Ever since adult male circumcision (AMC) was shown to reduce a man’s risk of HIV infection, public health officials and researchers have been working to devise the best way to quickly offer this surgical procedure in regions where HIV infection rates are high and circumcision rates are low. Kawango Agot, of the Universities of Nairobi, Illinois, and Manitoba Project, gave an overview of progress on this front in the Kisumu district of Kenya. Since the Kenya National Voluntary Male Circumcision Program was initiated in November 2008, around 30,000 males have been circumcised through the public system, largely with support from donor agencies. One obstacle to implementing circumcision programs was the lack of trained medical professionals. In June, Kenya revised its health regulations to allow nurses to conduct the surgical procedure, and Agot’s group has found that after training and supervision, adverse events following AMC did not differ if the procedure was performed by nurses.

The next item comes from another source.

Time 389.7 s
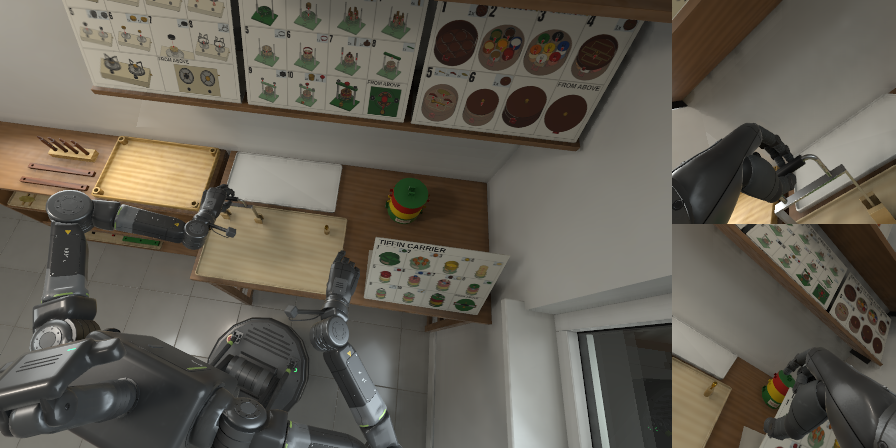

Working with sero-discordant couples in Kampala, Uganda, in which the man is HIV uninfected, Kenneth Mugwanya and co-workers at Case Western Reserve University School of Medicine found a high level of knowledge among men about the ability of AMC to reduce HIV infection risk. But only 50% of the men were interested in having the procedure. In the Dominican Republic, where only about 5% of adult men are circumcised, Maximo Brito of the University of Illinois in Chicago and colleagues found that after attending information sessions, about two-thirds of a study group of 368 Dominican and Haitian men were willing to undergo the surgical procedure.

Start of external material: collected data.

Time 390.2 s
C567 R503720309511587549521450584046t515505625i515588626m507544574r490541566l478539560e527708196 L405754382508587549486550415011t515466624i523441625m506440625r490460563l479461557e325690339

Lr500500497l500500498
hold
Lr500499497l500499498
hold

It is still unknown whether AMC reduces rates of HIV infection in men who have sex with men (MSM), but Tim Lane of the University of California in San Francisco presented data from a study in Soweto, South Africa, showing that uncircumcised MSM had 4.5 times higher HIV infection rates than their circumcised counterparts. Lane said that about 40% of men in the Soweto cohort also had sexual relations with women. Therefore, “reducing the risk of HIV among MSM could benefit entire communities,” he said. Lane called for further research to assess the acceptability of an AMC trial for HIV prevention among MSM.

Daisy Ouya, contributing writer, is Program Manager, Information, Education, and 
Communication at IAVI in Nairobi, Kenya.